Temperature controlled quasi-zero-stiffness metamaterial beam for broad-range low-frequency band tuning

Despite their engineering significance, locally resonant metamaterials are facing the challenge to cope with the need for broad-range band gap adjustment at low-frequencies. To tackle this problem, this study proposes using shape memory alloys (SMAs) to achieve temperature-controlled quasi-zero-stiffness (TC-QZS) metamaterial beam, which entails tunable and low-frequency band gap through ambient temperature changes. The basic configuration of the proposed TC-QZS resonator embraces a negative mechanism, steming from an SMA and a nonlinear geometrical structure.
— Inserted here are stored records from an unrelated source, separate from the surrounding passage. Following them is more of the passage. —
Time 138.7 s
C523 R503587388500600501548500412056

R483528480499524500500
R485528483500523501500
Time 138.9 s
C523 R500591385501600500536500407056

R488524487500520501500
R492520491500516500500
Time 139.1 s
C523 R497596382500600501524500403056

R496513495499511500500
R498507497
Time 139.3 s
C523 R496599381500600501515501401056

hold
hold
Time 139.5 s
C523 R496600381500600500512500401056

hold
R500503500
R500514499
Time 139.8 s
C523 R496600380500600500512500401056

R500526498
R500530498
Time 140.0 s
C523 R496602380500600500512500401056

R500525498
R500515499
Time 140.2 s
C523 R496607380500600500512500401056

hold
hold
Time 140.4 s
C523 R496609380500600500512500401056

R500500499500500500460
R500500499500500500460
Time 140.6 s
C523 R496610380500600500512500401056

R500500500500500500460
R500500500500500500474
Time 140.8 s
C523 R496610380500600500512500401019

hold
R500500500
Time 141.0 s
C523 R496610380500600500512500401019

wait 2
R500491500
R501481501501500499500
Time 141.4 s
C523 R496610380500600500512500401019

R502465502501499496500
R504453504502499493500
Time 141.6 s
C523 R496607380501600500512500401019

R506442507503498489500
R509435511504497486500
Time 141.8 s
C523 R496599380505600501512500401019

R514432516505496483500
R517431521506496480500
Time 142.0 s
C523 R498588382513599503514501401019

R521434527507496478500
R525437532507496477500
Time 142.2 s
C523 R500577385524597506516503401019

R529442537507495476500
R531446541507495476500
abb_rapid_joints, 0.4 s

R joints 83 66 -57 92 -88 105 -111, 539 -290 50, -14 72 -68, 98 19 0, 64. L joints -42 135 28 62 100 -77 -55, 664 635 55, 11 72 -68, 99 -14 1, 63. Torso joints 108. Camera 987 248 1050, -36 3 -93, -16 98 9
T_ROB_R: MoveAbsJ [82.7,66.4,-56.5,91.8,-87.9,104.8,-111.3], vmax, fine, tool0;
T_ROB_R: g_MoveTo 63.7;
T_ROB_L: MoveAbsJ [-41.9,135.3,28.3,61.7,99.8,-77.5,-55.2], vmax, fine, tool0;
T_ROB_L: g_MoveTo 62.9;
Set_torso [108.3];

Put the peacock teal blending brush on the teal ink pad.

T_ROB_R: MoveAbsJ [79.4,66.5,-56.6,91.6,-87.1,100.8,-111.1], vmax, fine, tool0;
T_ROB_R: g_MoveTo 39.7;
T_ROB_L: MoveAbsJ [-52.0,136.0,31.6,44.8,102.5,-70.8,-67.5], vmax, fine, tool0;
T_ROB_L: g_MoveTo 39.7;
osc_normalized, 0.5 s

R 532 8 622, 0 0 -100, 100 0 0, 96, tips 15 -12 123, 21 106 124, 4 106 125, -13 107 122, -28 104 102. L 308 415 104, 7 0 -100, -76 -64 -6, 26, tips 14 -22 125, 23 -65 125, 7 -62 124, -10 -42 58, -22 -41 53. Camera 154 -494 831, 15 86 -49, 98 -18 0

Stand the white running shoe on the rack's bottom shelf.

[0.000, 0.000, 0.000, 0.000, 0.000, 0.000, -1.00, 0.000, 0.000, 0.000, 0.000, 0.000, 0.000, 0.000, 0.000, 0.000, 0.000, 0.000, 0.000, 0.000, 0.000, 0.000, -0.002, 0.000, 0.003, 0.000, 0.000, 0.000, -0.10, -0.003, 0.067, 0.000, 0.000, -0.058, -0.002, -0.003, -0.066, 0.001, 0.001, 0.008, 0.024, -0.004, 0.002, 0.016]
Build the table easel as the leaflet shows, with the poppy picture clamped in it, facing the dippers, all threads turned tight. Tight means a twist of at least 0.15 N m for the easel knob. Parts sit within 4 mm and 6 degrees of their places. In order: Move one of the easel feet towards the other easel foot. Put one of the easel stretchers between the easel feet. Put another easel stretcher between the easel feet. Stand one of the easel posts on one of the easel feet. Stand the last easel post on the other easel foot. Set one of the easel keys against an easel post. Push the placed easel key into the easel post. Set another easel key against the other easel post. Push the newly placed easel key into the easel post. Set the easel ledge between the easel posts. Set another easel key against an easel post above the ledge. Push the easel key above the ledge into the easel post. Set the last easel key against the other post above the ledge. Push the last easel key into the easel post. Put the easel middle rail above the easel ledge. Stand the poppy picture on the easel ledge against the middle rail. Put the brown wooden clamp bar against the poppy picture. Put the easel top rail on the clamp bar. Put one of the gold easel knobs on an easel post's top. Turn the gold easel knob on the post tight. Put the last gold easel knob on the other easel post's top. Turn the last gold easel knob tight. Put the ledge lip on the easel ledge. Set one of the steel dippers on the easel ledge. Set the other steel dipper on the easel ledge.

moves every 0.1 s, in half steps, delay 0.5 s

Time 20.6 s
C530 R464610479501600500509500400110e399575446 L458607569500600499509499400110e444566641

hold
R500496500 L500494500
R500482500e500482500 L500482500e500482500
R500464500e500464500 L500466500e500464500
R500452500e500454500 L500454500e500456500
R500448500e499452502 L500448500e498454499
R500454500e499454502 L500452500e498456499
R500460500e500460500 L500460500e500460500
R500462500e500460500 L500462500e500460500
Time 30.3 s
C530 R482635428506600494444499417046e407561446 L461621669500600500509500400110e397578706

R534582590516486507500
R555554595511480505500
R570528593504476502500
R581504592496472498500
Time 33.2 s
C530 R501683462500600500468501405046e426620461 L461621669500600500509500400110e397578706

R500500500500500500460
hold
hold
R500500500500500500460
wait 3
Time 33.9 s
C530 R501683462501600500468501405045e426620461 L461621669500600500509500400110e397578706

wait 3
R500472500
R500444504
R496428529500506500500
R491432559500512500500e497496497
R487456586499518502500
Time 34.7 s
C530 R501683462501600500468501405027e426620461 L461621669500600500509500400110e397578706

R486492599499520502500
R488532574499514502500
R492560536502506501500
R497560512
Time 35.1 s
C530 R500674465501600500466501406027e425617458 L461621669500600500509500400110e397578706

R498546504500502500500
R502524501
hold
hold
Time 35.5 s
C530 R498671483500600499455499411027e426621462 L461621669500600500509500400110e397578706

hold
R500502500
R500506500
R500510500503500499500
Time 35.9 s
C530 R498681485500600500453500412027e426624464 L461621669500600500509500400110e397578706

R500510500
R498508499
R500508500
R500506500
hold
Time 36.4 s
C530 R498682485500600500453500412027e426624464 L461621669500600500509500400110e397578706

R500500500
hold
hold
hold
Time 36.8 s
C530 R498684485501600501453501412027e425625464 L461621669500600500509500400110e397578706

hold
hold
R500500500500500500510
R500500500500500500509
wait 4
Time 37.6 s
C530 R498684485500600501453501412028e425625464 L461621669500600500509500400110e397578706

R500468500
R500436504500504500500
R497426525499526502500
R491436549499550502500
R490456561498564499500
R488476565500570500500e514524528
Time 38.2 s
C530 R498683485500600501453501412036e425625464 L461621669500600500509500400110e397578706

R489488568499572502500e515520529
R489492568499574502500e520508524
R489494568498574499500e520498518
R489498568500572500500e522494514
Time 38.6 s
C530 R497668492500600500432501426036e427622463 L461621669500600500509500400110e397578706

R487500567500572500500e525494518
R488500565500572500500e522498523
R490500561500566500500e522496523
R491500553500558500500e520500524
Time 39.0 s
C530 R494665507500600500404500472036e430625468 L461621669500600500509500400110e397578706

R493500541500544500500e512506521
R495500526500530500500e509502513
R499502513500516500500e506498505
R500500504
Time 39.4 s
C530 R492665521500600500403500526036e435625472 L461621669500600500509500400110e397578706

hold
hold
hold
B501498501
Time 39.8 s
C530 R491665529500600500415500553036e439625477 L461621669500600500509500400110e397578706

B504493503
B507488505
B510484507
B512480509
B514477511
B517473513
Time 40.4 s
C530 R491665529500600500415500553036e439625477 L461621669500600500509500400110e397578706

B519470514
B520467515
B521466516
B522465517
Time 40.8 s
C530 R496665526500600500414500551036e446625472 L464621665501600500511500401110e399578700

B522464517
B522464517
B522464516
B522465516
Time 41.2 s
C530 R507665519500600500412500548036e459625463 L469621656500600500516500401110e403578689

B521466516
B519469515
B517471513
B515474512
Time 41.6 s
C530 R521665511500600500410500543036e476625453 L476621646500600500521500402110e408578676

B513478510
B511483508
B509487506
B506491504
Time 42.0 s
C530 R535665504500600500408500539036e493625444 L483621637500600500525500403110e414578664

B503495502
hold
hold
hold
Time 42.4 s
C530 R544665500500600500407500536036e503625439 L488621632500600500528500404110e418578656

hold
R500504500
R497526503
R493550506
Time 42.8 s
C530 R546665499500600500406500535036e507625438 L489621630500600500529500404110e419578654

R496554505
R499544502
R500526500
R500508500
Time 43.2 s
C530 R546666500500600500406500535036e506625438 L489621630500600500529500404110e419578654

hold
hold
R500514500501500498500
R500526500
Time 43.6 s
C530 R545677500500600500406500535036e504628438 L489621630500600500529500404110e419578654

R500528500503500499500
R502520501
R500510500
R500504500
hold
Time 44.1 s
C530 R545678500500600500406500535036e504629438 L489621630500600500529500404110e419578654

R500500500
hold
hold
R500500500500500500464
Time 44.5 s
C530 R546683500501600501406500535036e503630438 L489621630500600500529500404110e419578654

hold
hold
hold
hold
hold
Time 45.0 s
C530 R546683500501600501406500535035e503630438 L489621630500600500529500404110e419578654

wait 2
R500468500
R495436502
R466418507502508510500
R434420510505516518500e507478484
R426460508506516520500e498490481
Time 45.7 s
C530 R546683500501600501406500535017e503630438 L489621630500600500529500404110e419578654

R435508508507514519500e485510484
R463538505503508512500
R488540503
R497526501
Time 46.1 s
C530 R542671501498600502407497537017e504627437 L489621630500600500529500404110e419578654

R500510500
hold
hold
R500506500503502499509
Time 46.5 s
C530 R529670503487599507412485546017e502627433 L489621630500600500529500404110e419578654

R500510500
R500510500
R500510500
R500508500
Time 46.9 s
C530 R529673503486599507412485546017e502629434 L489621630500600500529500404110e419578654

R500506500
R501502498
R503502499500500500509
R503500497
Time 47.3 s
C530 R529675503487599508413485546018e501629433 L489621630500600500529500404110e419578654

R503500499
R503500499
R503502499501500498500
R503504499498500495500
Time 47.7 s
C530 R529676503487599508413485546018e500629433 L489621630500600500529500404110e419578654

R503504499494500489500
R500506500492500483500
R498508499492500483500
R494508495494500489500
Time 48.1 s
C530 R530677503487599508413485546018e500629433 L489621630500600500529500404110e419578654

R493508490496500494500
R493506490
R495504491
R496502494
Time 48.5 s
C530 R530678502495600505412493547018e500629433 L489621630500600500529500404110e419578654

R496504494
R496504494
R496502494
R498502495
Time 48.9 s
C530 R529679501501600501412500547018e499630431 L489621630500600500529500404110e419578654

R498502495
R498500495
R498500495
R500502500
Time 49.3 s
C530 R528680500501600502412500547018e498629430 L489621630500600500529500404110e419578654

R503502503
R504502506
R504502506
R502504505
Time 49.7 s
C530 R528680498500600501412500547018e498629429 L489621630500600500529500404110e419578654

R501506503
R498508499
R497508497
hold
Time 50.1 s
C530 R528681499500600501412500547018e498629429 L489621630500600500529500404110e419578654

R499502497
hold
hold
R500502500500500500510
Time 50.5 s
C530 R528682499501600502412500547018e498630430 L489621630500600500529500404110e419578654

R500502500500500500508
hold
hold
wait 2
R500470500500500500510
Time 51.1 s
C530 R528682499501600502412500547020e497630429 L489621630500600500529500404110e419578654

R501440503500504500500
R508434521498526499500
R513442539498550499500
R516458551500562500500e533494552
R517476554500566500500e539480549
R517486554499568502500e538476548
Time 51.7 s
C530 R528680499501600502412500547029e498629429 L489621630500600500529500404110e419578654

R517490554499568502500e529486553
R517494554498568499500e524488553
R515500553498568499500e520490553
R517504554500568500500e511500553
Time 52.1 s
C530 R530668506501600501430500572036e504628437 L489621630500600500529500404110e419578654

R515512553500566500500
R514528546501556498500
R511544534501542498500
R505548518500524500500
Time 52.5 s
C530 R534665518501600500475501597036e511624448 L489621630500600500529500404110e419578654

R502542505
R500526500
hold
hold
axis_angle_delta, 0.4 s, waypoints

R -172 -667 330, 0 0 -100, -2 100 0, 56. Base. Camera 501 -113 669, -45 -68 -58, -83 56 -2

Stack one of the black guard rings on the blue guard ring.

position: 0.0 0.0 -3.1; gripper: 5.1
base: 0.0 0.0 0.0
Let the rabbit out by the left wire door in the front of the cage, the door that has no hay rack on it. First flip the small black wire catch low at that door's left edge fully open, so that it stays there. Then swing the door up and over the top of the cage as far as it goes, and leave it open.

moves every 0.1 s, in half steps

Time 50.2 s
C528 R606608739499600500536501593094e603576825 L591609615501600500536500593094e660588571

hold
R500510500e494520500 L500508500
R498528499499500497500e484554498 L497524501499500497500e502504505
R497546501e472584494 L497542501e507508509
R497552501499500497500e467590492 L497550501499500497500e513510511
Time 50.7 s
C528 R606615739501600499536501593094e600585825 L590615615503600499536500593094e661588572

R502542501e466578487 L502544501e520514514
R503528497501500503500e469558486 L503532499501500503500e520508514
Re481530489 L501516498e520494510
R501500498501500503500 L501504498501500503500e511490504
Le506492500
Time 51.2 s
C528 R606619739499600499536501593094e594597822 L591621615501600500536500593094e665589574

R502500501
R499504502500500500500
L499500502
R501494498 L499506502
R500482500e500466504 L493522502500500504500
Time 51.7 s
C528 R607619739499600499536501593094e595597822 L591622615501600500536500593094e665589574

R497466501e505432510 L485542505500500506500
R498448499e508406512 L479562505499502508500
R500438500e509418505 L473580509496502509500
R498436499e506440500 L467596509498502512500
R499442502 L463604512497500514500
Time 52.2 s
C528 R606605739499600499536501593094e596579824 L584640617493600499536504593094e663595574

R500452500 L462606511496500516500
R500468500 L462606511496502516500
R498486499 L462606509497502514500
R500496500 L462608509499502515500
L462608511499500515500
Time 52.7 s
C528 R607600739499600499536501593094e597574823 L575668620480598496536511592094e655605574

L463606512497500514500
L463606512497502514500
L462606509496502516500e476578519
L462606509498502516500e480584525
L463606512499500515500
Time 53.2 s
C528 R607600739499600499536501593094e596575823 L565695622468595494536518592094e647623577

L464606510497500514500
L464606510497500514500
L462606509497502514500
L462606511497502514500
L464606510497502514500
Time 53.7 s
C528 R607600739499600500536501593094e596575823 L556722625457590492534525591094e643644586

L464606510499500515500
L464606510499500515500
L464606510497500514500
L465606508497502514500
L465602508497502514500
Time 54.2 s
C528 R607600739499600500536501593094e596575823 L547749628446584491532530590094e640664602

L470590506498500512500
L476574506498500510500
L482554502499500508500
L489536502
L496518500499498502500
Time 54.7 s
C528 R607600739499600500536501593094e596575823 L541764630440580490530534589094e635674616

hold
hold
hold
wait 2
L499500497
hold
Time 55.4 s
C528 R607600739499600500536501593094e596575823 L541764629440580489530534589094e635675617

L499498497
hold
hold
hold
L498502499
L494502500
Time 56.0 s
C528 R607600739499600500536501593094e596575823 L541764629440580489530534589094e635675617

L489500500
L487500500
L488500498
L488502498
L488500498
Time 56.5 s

The stiffness of the positive stiffness mechanism can be effectively neutralised by the negative one, and the neutralisation can be adjusted based on temperature change applied to the SMA. The resultant stiffness variation yields broad-range tunability of the resonant frequency of the TC-QZS resonator. The band gap structure of the metamaterial beam is obtained using the transfer matrix method and verified by numerical simulation. Effects of dominant parameters on band gaps are scrutinized. Results show that the frequency range of the band gap can be continuously tuned from 26 to 69 Hz. This study provides guidance for the realisation of band gap tunibility over a wide frequnecy range and lays the groundwork for the development of elastic wave manipulation and vibration isolation.